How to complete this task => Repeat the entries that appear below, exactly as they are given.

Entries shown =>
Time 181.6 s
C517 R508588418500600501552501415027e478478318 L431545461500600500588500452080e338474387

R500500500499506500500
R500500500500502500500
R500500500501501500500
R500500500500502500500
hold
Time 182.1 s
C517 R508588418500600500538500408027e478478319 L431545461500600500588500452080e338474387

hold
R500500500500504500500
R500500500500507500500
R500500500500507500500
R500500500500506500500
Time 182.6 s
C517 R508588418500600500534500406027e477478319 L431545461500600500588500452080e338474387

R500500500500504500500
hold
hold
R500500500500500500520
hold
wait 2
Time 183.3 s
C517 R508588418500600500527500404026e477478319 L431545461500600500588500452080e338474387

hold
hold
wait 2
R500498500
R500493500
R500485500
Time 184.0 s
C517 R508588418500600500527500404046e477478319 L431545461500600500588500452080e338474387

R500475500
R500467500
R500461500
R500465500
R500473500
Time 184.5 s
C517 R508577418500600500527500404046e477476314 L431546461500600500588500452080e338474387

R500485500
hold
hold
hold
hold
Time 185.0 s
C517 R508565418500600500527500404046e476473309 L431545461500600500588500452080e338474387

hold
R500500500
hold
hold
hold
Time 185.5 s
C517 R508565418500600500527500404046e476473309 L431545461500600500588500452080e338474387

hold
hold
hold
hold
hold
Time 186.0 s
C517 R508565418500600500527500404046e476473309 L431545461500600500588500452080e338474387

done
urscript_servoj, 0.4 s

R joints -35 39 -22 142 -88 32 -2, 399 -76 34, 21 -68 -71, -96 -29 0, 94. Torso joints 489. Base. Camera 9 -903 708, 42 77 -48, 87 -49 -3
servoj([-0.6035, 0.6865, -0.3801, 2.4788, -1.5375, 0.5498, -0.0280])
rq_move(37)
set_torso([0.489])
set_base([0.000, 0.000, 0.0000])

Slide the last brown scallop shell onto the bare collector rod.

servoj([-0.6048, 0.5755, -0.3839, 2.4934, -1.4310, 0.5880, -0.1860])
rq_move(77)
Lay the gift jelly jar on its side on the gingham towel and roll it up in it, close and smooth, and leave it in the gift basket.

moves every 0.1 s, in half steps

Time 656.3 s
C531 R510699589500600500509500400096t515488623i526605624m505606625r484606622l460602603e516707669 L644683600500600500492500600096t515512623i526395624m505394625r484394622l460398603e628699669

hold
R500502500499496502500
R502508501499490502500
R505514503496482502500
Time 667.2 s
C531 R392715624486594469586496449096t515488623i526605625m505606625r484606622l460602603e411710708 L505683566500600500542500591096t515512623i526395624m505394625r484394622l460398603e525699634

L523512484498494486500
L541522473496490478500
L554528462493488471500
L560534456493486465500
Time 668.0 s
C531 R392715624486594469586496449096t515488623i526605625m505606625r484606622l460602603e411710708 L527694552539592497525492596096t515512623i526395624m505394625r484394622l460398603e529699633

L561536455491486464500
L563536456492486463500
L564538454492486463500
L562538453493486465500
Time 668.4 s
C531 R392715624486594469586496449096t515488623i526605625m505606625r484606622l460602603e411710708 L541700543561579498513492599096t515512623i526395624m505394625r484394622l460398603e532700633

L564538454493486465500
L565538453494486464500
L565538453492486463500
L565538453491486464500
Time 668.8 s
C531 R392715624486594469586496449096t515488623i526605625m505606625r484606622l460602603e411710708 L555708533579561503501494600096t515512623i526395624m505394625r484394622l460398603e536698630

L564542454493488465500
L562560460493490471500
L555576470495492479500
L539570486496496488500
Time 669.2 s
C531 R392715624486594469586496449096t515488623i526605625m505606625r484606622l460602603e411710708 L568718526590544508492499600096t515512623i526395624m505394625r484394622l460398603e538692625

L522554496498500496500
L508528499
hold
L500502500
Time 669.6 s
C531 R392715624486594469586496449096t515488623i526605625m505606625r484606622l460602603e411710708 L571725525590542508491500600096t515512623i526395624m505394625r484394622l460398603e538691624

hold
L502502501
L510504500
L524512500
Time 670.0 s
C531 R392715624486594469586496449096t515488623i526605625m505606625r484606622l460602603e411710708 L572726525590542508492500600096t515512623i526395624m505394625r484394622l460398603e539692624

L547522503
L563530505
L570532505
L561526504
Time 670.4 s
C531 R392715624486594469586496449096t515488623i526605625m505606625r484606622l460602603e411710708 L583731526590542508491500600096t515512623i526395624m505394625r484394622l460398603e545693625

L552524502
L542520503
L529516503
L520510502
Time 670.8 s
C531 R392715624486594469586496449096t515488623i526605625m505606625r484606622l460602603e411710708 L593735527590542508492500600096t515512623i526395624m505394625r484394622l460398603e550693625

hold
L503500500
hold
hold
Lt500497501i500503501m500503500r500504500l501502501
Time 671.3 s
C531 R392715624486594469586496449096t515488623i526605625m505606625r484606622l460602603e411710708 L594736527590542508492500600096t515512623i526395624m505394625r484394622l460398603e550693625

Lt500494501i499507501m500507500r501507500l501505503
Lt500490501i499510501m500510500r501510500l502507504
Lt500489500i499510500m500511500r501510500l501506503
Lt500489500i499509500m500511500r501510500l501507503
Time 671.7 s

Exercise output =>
Time 181.6 s
C517 R508588418500600501552501415027e478478318 L431545461500600500588500452080e338474387

R500500500499506500500
R500500500500502500500
R500500500501501500500
R500500500500502500500
hold
Time 182.1 s
C517 R508588418500600500538500408027e478478319 L431545461500600500588500452080e338474387

hold
R500500500500504500500
R500500500500507500500
R500500500500507500500
R500500500500506500500
Time 182.6 s
C517 R508588418500600500534500406027e477478319 L431545461500600500588500452080e338474387

R500500500500504500500
hold
hold
R500500500500500500520
hold
wait 2
Time 183.3 s
C517 R508588418500600500527500404026e477478319 L431545461500600500588500452080e338474387

hold
hold
wait 2
R500498500
R500493500
R500485500
Time 184.0 s
C517 R508588418500600500527500404046e477478319 L431545461500600500588500452080e338474387

R500475500
R500467500
R500461500
R500465500
R500473500
Time 184.5 s
C517 R508577418500600500527500404046e477476314 L431546461500600500588500452080e338474387

R500485500
hold
hold
hold
hold
Time 185.0 s
C517 R508565418500600500527500404046e476473309 L431545461500600500588500452080e338474387

hold
R500500500
hold
hold
hold
Time 185.5 s
C517 R508565418500600500527500404046e476473309 L431545461500600500588500452080e338474387

hold
hold
hold
hold
hold
Time 186.0 s
C517 R508565418500600500527500404046e476473309 L431545461500600500588500452080e338474387

done
urscript_servoj, 0.4 s

R joints -35 39 -22 142 -88 32 -2, 399 -76 34, 21 -68 -71, -96 -29 0, 94. Torso joints 489. Base. Camera 9 -903 708, 42 77 -48, 87 -49 -3
servoj([-0.6035, 0.6865, -0.3801, 2.4788, -1.5375, 0.5498, -0.0280])
rq_move(37)
set_torso([0.489])
set_base([0.000, 0.000, 0.0000])

Slide the last brown scallop shell onto the bare collector rod.

servoj([-0.6048, 0.5755, -0.3839, 2.4934, -1.4310, 0.5880, -0.1860])
rq_move(77)
Lay the gift jelly jar on its side on the gingham towel and roll it up in it, close and smooth, and leave it in the gift basket.

moves every 0.1 s, in half steps

Time 656.3 s
C531 R510699589500600500509500400096t515488623i526605624m505606625r484606622l460602603e516707669 L644683600500600500492500600096t515512623i526395624m505394625r484394622l460398603e628699669

hold
R500502500499496502500
R502508501499490502500
R505514503496482502500
Time 667.2 s
C531 R392715624486594469586496449096t515488623i526605625m505606625r484606622l460602603e411710708 L505683566500600500542500591096t515512623i526395624m505394625r484394622l460398603e525699634

L523512484498494486500
L541522473496490478500
L554528462493488471500
L560534456493486465500
Time 668.0 s
C531 R392715624486594469586496449096t515488623i526605625m505606625r484606622l460602603e411710708 L527694552539592497525492596096t515512623i526395624m505394625r484394622l460398603e529699633

L561536455491486464500
L563536456492486463500
L564538454492486463500
L562538453493486465500
Time 668.4 s
C531 R392715624486594469586496449096t515488623i526605625m505606625r484606622l460602603e411710708 L541700543561579498513492599096t515512623i526395624m505394625r484394622l460398603e532700633

L564538454493486465500
L565538453494486464500
L565538453492486463500
L565538453491486464500
Time 668.8 s
C531 R392715624486594469586496449096t515488623i526605625m505606625r484606622l460602603e411710708 L555708533579561503501494600096t515512623i526395624m505394625r484394622l460398603e536698630

L564542454493488465500
L562560460493490471500
L555576470495492479500
L539570486496496488500
Time 669.2 s
C531 R392715624486594469586496449096t515488623i526605625m505606625r484606622l460602603e411710708 L568718526590544508492499600096t515512623i526395624m505394625r484394622l460398603e538692625

L522554496498500496500
L508528499
hold
L500502500
Time 669.6 s
C531 R392715624486594469586496449096t515488623i526605625m505606625r484606622l460602603e411710708 L571725525590542508491500600096t515512623i526395624m505394625r484394622l460398603e538691624

hold
L502502501
L510504500
L524512500
Time 670.0 s
C531 R392715624486594469586496449096t515488623i526605625m505606625r484606622l460602603e411710708 L572726525590542508492500600096t515512623i526395624m505394625r484394622l460398603e539692624

L547522503
L563530505
L570532505
L561526504
Time 670.4 s
C531 R392715624486594469586496449096t515488623i526605625m505606625r484606622l460602603e411710708 L583731526590542508491500600096t515512623i526395624m505394625r484394622l460398603e545693625

L552524502
L542520503
L529516503
L520510502
Time 670.8 s
C531 R392715624486594469586496449096t515488623i526605625m505606625r484606622l460602603e411710708 L593735527590542508492500600096t515512623i526395624m505394625r484394622l460398603e550693625

hold
L503500500
hold
hold
Lt500497501i500503501m500503500r500504500l501502501
Time 671.3 s
C531 R392715624486594469586496449096t515488623i526605625m505606625r484606622l460602603e411710708 L594736527590542508492500600096t515512623i526395624m505394625r484394622l460398603e550693625

Lt500494501i499507501m500507500r501507500l501505503
Lt500490501i499510501m500510500r501510500l502507504
Lt500489500i499510500m500511500r501510500l501506503
Lt500489500i499509500m500511500r501510500l501507503
Time 671.7 s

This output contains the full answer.